Stefan Zweig deve morrer, de Deonísio da Silva, publicado pela Minotauro (Grupo Almedina), foi publicado em janeiro deste ano. Dividido em duas partes, narra-nos o último dia da vida do escritor Stefan Zweig, um dos mais importantes e mais conhecidos escritores da década de 1940 especialmente pelas suas várias biografias, como a de Fernão de Magalhães. Inimigo declarado do Reich alemão, vivia então refugiado no Brasil na companhia da mulher, Lotte, a judia-polaca Charlote Altman. A ação centra-se num único dia, 23 de fevereiro de 1942, em que Zweig narra na primeira pessoa aquelas que sabe serem as suas últimas horas de vida: o romance ecoa assim, de modo próprio, livros como a Crónica de uma Morte Anunciada ou Ulisses. Desta forma, pelo menos na primeira parte do livro, o autor segue a opinião geral dos biógrafos que afirmam que o casal se suicidou. Viviam no Brasil desde agosto de 1940; foram encontrados mortos na casa onde viviam, em Petrópolis, Rio de Janeiro, a 23 de fevereiro de 1942. Contudo, e mais concretamente na segunda parte do livro, vamos conhecendo o grupo de agentes do Reich que terá planeado e executado a morte do escritor: «Nós vamos executar o inimigo intelectual número um do Reich» (p. 96). De Charlote Altman, por ser mulher, quase não se fala; tanto que o autor se sente no direito de lhe conceder um capítulo só seu, narrado nas suas próprias palavras – o que mais uma vez nos remonta para a leitura de Ulisses, onde James Joyce concede as últimas páginas à corrente de consciência de Molly Bloom, a mulher do protagonista Leopold Bloom. Neste livro, curiosamente, a obra do autor que mais se destaca (referida diversas vezes) é Vinte e Quatro Horas na Vida de Uma Mulher.

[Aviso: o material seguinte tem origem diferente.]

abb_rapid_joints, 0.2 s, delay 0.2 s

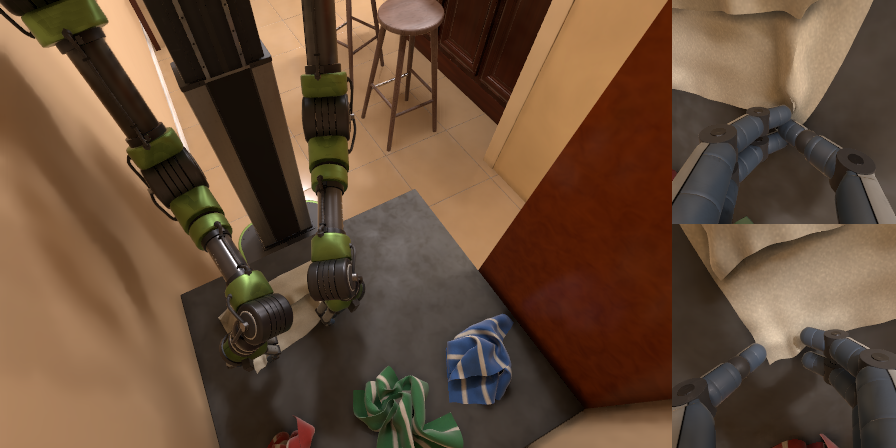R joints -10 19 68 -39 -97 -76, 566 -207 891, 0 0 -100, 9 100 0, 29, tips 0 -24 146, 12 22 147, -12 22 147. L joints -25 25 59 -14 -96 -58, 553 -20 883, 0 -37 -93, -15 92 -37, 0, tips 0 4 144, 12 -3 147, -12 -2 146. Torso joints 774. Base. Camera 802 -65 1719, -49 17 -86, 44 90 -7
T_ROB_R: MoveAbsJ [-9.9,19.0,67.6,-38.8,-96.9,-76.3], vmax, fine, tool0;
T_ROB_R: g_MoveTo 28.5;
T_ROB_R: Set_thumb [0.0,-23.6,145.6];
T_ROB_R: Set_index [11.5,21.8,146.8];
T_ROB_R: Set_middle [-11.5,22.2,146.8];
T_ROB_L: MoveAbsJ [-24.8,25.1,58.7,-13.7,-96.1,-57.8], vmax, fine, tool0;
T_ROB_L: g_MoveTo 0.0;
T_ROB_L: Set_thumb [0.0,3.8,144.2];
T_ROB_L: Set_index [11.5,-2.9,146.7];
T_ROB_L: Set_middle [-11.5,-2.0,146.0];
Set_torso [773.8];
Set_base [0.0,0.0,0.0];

Stefan Zweig deve morrer resulta num divertido pastiche literário, em que se cita (na verdade, reescreve-se) Luís de Camões na epígrafe de cada capítulo, com ironia e humor. Os diálogos, quer entre os agentes do Reich quer entre os policiais que tentam compreender se é crime ou suicídio, são igualmente divertidos e com alguns equívocos. Simultaneamente, em especial na primeira parte, há uma certa meditação sobre o mundo e a vida, num tempo crítico e de crise existencial como o Holocausto, ao qual Zweig conseguiu fugir: «o continente abandonou a civilização superior, constituída em refúgio seguro para a humanidade, metendo-se todas as nações numa guerra bestial» (p. 41). No Brasil, nação que Zweig apelidou de “país do futuro”, contudo, parecem alheados ao que se passa do outro lado do oceano. E, subtilmente, o país também não escapa à crítica do autor.
Apoiado nas contradições dos relatos e nas lacunas das biografias, Deonísio da Silva parte do princípio que os dois podem ter sido assassinados.
«Um escritor sabe coisas que não pode demonstrar, que parecem inverossímeis a quase todos, que só se deparam com a verdade anunciada, depois de acontecida.» (p. 108)
A hipótese que o casal terá sido assassinado por nazis em conluio com o governo de Getúlio Vargas tem sido aventada por outras personalidades de renome.